Un equipo internacional liderado por Frederic Delarue, un científico de la Universidad Sorbona, de París, afirma haber descubierto restos fósiles de 3400 millones de años (en adelante m.a.) de microorganismos capaces de desplazarse de forma activa, mediante el concurso de una especie de cola semejante a un látigo.
Los primeros indicios de vida de que disponemos son unas rocas de unos 3800 m.a. de antigüedad que contienen un grafito en el que la proporción de los isótopos de carbono refleja cierta actividad biológica en su formación. Es posible, incluso, que formas primordiales de vida aparecieran antes, quizás hace 4000 m.a., 500 m.a. después de la formación del planeta y en una época en la que sufría aún el impacto frecuente de asteroides. No obstante, los fósiles de organismos unicelulares más antiguos de que se tiene noticia datan de unos 3500 m.a. atrás.

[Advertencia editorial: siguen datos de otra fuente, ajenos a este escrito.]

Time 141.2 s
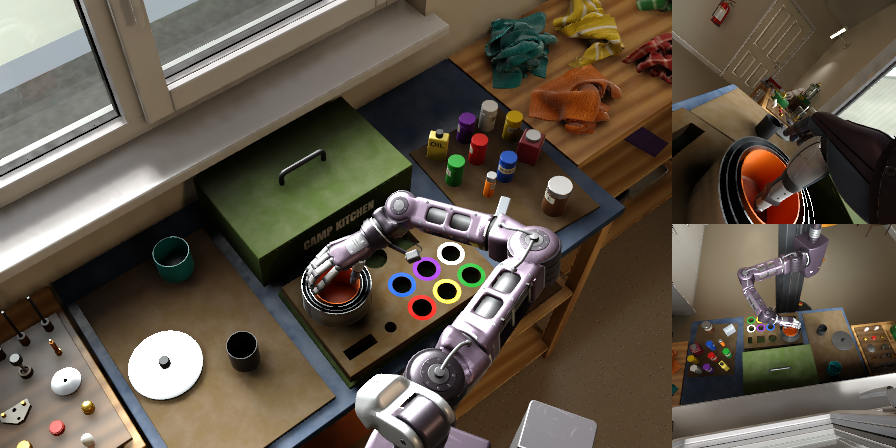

Los microfósiles con supuestas estructuras motrices han sido hallados en la Formación del Lago Strelley, en el Oeste de Australia. Se habrían formado a partir de microorganismos con forma de hoja, y de una longitud de entre 30 y 84 µm y la mitad de anchura. Para confirmar que no se trataba de restos puramente inorgánicos, los paleontólogos han demostrado la existencia en los microfósiles de fósforo y nitrógeno, elementos característicos de los seres vivos. De los quinientos hallados, cuatro presentan una especie de bastón en uno de los extremos de la célula, y es a esa estructura a la que los investigadores atribuyen la condición de apéndice motriz, aunque sospechan que se trata de estructuras incompletas. La ausencia del apéndice en la mayoría de los restos, o la de fragmentos del mismo en los cuatro hallados, se debería a su pérdida durante el largo tiempo transcurrido desde su formación. Muchos microorganismos actuales, para desplazarse, hacen uso de estructuras similares, tales como flagelos -cuya rotación los impulsa en medio líquido- u otras.
Los investigadores han dado a conocer su hallazgo en un documento publicado en bioRxiv, un repositorio de acceso libre para el campo de biociencias, y está pendiente de examen por otros especialistas antes de su publicación en una revista. Por tanto, no ha pasado aún el filtro que han de superar los informes científicos para su aceptación formal como productos de investigación genuinos. Además, algunos expertos han manifestado dudas acerca de la interpretación de los hallazgos, por lo que han de tomarse con cautela.
Los autores de la investigación defienden, como es lógico, su validez, así como la interpretación que de ellos hacen. Y frente a quienes ponen en duda que las estructuras observadas pudiesen tener funciones motoras, sostienen que hay razones fundadas para su aparición temprana en la historia de la vida. Al fin y al cabo, la capacidad de movimiento proporciona acceso rápido a la comida, por lo que seguramente hubo un fuerte incentivo –presiones selectivas en la jerga biológica- para que apareciesen estructuras motrices. La razón por la que no se habían observado hasta ahora o se han hallado en tan pequeña proporción habría sido su gran fragilidad.
La historia de la vida y, sobre todo, la historia de sus orígenes está llena de incógnitas. De algunos hitos fundamentales no disponemos de pruebas concluyentes. La propuesta de Delarue y colaboradores puede acabar siendo aceptada por la comunidad científica o puede que sea refutada. Así funciona la ciencia, a partir de especulaciones basadas en indicios o pruebas a veces confusas o de difícil interpretación. El tiempo, no obstante, gracias a pruebas adicionales, acaba decantando el conocimiento que consideramos verdadero. Cada vez más, y cada vez mejor; pero nunca completo.
Fuente: F. Delarue et al (2020): Evidence for motility in 3.4 Gyr-old organic-walled microfossils?